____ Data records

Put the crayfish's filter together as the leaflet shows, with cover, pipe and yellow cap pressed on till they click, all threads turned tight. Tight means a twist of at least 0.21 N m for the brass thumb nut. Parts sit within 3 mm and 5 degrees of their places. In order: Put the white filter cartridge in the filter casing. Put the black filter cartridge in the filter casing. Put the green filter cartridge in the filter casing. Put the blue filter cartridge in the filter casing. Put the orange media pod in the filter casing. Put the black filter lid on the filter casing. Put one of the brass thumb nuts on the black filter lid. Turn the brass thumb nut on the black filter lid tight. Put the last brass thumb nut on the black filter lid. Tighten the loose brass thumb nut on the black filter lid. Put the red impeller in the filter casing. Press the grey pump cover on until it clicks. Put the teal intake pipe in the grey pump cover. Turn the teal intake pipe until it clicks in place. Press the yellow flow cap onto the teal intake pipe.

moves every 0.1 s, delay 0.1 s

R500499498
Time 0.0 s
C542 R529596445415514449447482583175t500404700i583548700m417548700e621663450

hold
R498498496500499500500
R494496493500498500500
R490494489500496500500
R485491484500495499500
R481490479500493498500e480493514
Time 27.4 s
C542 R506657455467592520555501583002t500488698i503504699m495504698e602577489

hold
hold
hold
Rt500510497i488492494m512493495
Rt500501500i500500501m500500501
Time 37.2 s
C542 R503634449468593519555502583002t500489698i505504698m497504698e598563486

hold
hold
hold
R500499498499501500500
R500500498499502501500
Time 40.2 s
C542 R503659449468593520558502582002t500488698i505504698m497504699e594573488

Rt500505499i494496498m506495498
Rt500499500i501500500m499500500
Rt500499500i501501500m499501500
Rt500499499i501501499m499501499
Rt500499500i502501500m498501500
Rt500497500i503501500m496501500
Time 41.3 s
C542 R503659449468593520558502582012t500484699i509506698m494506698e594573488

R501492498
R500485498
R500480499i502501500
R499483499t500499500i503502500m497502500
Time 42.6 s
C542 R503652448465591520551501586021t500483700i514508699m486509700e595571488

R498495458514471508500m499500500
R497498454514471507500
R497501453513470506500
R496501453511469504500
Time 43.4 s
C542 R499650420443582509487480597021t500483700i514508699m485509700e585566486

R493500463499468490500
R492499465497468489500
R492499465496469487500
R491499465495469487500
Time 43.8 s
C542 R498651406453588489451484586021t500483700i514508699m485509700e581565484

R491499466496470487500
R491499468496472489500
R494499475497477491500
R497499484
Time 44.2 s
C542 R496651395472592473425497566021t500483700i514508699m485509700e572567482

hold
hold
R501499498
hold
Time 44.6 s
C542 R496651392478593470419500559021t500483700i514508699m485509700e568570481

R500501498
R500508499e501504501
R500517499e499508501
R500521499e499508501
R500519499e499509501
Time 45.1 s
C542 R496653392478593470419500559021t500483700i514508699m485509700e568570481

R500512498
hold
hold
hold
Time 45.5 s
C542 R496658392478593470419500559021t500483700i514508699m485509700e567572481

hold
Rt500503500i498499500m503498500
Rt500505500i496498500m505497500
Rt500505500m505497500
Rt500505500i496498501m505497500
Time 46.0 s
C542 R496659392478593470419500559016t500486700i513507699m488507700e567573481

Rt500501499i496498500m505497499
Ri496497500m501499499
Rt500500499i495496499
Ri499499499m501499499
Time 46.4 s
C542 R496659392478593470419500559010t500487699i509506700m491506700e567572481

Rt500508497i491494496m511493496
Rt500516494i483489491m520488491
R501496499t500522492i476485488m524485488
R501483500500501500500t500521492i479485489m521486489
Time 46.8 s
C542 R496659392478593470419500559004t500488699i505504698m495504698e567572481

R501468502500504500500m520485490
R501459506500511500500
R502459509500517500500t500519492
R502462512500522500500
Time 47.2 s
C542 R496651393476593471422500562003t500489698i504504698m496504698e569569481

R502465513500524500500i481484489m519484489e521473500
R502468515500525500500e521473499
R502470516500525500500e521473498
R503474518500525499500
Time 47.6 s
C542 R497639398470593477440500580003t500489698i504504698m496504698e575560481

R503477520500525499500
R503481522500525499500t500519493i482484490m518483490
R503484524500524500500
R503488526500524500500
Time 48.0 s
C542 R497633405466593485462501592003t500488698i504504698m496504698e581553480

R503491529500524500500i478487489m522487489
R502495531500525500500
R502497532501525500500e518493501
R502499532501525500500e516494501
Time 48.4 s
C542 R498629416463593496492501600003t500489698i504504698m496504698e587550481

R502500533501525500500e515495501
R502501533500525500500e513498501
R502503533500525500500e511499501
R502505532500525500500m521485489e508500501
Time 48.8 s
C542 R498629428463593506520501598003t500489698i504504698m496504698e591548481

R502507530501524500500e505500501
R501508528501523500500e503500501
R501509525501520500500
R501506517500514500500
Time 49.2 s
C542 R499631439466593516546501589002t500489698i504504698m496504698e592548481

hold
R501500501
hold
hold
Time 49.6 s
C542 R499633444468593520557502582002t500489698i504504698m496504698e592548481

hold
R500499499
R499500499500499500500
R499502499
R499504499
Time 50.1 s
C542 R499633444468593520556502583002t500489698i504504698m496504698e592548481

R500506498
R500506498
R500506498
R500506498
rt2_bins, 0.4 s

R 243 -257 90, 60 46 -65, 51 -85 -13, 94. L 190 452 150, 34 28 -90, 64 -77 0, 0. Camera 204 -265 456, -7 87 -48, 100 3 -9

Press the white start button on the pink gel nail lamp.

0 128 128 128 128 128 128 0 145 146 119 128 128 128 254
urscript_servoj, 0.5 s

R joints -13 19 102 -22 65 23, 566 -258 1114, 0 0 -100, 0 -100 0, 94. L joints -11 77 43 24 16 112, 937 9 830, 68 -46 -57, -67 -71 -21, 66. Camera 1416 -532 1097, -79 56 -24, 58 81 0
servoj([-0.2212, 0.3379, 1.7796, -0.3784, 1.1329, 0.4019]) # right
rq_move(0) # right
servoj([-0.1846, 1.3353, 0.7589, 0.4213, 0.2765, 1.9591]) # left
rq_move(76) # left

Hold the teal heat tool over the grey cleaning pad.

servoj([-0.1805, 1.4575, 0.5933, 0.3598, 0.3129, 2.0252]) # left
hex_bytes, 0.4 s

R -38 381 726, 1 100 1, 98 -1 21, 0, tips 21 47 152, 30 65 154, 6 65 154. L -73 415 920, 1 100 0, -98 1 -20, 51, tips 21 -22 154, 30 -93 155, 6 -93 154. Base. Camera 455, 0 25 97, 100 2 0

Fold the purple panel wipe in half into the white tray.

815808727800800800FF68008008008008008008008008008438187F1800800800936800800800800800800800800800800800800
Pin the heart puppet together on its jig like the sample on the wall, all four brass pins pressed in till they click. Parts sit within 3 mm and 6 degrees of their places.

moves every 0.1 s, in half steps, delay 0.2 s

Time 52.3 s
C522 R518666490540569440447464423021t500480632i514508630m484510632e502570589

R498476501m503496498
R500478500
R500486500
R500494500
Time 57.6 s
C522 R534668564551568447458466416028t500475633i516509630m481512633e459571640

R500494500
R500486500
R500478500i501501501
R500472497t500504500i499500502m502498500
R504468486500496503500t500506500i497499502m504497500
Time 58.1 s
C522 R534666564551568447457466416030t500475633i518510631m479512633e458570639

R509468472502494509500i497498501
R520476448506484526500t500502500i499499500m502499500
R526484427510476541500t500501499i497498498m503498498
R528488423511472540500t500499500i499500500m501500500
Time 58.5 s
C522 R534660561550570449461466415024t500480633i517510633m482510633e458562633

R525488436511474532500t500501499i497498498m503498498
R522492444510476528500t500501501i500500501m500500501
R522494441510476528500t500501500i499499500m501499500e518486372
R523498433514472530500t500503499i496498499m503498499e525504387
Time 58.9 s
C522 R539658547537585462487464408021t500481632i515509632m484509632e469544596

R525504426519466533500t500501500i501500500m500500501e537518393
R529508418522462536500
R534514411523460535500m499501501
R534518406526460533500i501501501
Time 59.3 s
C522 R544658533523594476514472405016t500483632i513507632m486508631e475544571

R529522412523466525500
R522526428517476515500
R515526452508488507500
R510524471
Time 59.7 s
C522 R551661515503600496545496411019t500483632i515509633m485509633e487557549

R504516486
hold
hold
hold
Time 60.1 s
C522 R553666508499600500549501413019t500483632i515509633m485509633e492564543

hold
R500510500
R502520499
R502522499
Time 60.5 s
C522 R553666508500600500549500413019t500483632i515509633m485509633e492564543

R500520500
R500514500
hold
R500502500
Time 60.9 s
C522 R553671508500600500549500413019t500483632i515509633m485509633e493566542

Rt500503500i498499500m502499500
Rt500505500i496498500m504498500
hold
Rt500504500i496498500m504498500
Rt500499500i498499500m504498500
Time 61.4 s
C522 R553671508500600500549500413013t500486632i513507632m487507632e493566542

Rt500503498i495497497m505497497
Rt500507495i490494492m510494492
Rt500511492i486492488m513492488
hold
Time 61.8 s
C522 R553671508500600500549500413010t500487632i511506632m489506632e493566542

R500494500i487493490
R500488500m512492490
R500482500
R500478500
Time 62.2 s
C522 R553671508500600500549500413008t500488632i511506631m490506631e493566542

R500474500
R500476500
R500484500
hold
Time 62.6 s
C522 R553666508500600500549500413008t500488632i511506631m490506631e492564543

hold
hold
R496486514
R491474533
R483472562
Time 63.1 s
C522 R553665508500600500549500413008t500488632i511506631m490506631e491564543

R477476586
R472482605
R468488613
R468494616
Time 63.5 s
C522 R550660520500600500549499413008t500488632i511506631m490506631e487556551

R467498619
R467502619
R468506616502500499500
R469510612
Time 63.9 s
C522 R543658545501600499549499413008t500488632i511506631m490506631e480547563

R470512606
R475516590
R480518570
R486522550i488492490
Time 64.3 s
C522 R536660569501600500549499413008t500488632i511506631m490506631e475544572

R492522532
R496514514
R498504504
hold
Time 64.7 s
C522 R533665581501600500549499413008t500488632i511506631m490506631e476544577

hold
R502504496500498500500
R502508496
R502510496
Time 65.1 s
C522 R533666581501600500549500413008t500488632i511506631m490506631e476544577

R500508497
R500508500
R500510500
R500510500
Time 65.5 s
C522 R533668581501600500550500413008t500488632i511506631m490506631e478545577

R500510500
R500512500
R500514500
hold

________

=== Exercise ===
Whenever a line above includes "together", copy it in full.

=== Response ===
Put the crayfish's filter together as the leaflet shows, with cover, pipe and yellow cap pressed on till they click, all threads turned tight. Tight means a twist of at least 0.21 N m for the brass thumb nut. Parts sit within 3 mm and 5 degrees of their places. In order: Put the white filter cartridge in the filter casing. Put the black filter cartridge in the filter casing. Put the green filter cartridge in the filter casing. Put the blue filter cartridge in the filter casing. Put the orange media pod in the filter casing. Put the black filter lid on the filter casing. Put one of the brass thumb nuts on the black filter lid. Turn the brass thumb nut on the black filter lid tight. Put the last brass thumb nut on the black filter lid. Tighten the loose brass thumb nut on the black filter lid. Put the red impeller in the filter casing. Press the grey pump cover on until it clicks. Put the teal intake pipe in the grey pump cover. Turn the teal intake pipe until it clicks in place. Press the yellow flow cap onto the teal intake pipe.
Pin the heart puppet together on its jig like the sample on the wall, all four brass pins pressed in till they click. Parts sit within 3 mm and 6 degrees of their places.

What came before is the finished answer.